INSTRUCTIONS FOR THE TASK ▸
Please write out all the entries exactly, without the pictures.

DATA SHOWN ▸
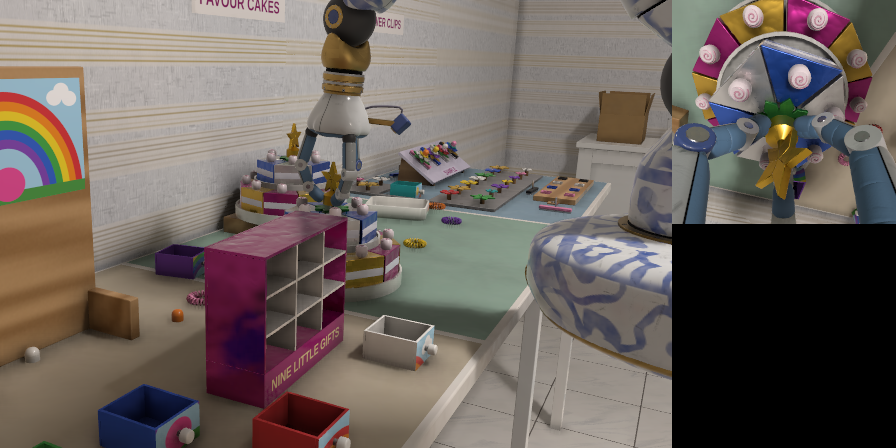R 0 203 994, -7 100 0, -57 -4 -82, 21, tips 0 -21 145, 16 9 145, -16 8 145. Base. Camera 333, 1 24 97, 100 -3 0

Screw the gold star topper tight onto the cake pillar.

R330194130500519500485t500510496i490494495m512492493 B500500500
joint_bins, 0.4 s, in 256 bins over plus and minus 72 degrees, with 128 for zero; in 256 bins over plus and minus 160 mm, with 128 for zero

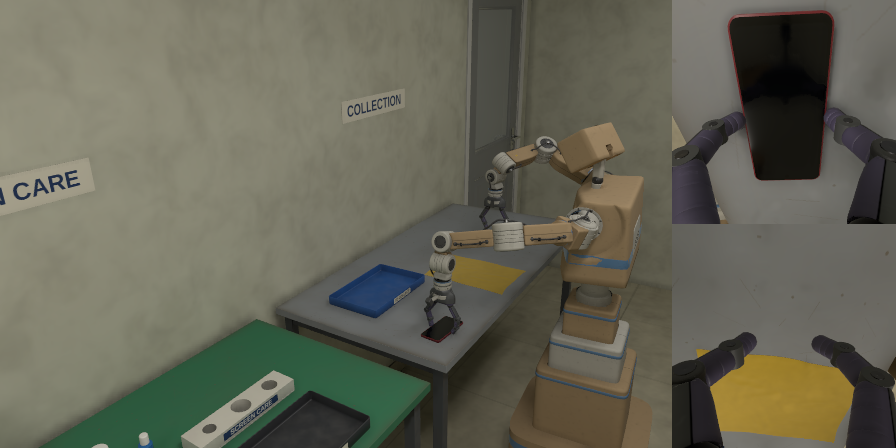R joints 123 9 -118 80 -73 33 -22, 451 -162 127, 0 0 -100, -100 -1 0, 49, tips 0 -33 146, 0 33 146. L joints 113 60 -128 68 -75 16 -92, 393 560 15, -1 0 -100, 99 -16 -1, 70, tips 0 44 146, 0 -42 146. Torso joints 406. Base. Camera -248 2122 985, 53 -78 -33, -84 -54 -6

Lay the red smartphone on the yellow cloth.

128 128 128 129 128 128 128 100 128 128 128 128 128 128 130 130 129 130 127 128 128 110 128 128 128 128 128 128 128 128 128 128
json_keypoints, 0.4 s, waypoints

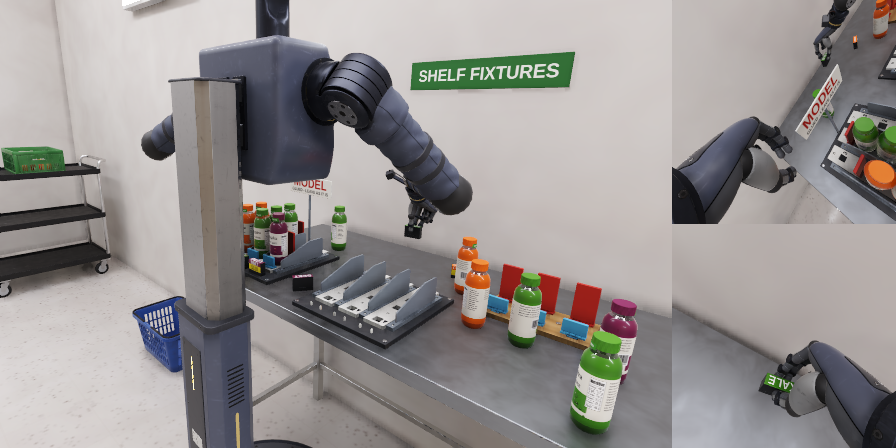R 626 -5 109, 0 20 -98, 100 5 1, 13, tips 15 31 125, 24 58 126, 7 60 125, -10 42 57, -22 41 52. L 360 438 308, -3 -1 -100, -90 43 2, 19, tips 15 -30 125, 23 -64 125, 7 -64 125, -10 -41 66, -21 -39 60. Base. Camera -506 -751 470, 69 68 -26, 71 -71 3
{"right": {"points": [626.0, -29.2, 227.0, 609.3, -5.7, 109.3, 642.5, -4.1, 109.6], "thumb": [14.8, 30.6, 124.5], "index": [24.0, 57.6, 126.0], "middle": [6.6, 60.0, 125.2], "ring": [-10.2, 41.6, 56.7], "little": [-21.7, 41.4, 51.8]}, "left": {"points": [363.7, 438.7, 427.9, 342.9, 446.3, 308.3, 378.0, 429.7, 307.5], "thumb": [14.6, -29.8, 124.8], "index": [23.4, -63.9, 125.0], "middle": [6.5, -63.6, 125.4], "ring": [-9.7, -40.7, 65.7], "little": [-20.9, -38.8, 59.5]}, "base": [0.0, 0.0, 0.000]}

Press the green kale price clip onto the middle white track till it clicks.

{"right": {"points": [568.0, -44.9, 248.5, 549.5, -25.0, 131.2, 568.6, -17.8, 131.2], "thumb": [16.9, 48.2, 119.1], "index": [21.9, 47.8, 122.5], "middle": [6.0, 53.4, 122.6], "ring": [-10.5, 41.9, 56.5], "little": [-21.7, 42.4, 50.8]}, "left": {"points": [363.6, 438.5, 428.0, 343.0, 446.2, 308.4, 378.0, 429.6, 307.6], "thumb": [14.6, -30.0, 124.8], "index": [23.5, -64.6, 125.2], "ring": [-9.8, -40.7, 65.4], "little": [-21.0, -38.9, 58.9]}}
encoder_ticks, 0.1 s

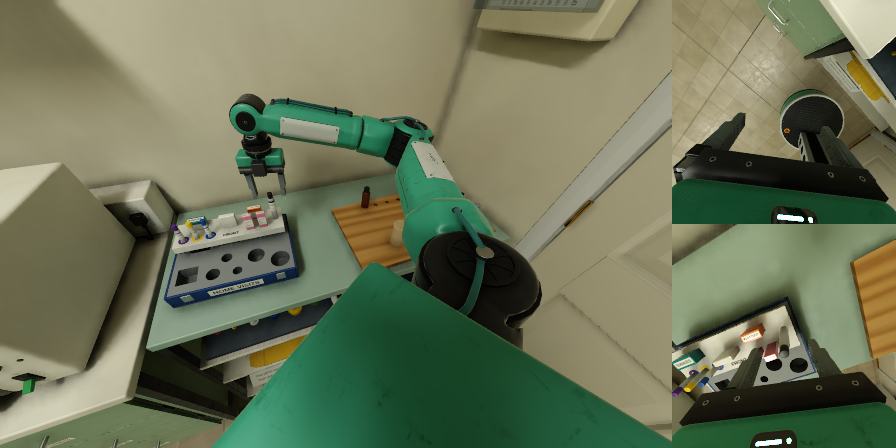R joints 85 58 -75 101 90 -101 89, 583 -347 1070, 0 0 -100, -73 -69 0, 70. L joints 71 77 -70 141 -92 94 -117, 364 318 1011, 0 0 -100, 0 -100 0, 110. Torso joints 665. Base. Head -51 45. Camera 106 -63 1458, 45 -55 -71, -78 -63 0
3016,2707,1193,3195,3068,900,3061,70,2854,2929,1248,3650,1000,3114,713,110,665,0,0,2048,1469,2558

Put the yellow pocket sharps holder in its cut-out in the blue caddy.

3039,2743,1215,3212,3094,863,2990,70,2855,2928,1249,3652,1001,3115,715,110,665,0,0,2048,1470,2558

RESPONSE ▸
R 0 203 994, -7 100 0, -57 -4 -82, 21, tips 0 -21 145, 16 9 145, -16 8 145. Base. Camera 333, 1 24 97, 100 -3 0

Screw the gold star topper tight onto the cake pillar.

R330194130500519500485t500510496i490494495m512492493 B500500500
joint_bins, 0.4 s, in 256 bins over plus and minus 72 degrees, with 128 for zero; in 256 bins over plus and minus 160 mm, with 128 for zero

R joints 123 9 -118 80 -73 33 -22, 451 -162 127, 0 0 -100, -100 -1 0, 49, tips 0 -33 146, 0 33 146. L joints 113 60 -128 68 -75 16 -92, 393 560 15, -1 0 -100, 99 -16 -1, 70, tips 0 44 146, 0 -42 146. Torso joints 406. Base. Camera -248 2122 985, 53 -78 -33, -84 -54 -6

Lay the red smartphone on the yellow cloth.

128 128 128 129 128 128 128 100 128 128 128 128 128 128 130 130 129 130 127 128 128 110 128 128 128 128 128 128 128 128 128 128
json_keypoints, 0.4 s, waypoints

R 626 -5 109, 0 20 -98, 100 5 1, 13, tips 15 31 125, 24 58 126, 7 60 125, -10 42 57, -22 41 52. L 360 438 308, -3 -1 -100, -90 43 2, 19, tips 15 -30 125, 23 -64 125, 7 -64 125, -10 -41 66, -21 -39 60. Base. Camera -506 -751 470, 69 68 -26, 71 -71 3
{"right": {"points": [626.0, -29.2, 227.0, 609.3, -5.7, 109.3, 642.5, -4.1, 109.6], "thumb": [14.8, 30.6, 124.5], "index": [24.0, 57.6, 126.0], "middle": [6.6, 60.0, 125.2], "ring": [-10.2, 41.6, 56.7], "little": [-21.7, 41.4, 51.8]}, "left": {"points": [363.7, 438.7, 427.9, 342.9, 446.3, 308.3, 378.0, 429.7, 307.5], "thumb": [14.6, -29.8, 124.8], "index": [23.4, -63.9, 125.0], "middle": [6.5, -63.6, 125.4], "ring": [-9.7, -40.7, 65.7], "little": [-20.9, -38.8, 59.5]}, "base": [0.0, 0.0, 0.000]}

Press the green kale price clip onto the middle white track till it clicks.

{"right": {"points": [568.0, -44.9, 248.5, 549.5, -25.0, 131.2, 568.6, -17.8, 131.2], "thumb": [16.9, 48.2, 119.1], "index": [21.9, 47.8, 122.5], "middle": [6.0, 53.4, 122.6], "ring": [-10.5, 41.9, 56.5], "little": [-21.7, 42.4, 50.8]}, "left": {"points": [363.6, 438.5, 428.0, 343.0, 446.2, 308.4, 378.0, 429.6, 307.6], "thumb": [14.6, -30.0, 124.8], "index": [23.5, -64.6, 125.2], "ring": [-9.8, -40.7, 65.4], "little": [-21.0, -38.9, 58.9]}}
encoder_ticks, 0.1 s

R joints 85 58 -75 101 90 -101 89, 583 -347 1070, 0 0 -100, -73 -69 0, 70. L joints 71 77 -70 141 -92 94 -117, 364 318 1011, 0 0 -100, 0 -100 0, 110. Torso joints 665. Base. Head -51 45. Camera 106 -63 1458, 45 -55 -71, -78 -63 0
3016,2707,1193,3195,3068,900,3061,70,2854,2929,1248,3650,1000,3114,713,110,665,0,0,2048,1469,2558

Put the yellow pocket sharps holder in its cut-out in the blue caddy.

3039,2743,1215,3212,3094,863,2990,70,2855,2928,1249,3652,1001,3115,715,110,665,0,0,2048,1470,2558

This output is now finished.